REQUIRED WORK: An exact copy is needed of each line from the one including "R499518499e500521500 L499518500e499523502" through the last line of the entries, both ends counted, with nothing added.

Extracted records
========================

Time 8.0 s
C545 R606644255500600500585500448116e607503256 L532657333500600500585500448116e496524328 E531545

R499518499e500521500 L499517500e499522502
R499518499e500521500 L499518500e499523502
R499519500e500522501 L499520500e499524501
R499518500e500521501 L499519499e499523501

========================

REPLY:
R499518499e500521500 L499518500e499523502
R499519500e500522501 L499520500e499524501
R499518500e500521501 L499519499e499523501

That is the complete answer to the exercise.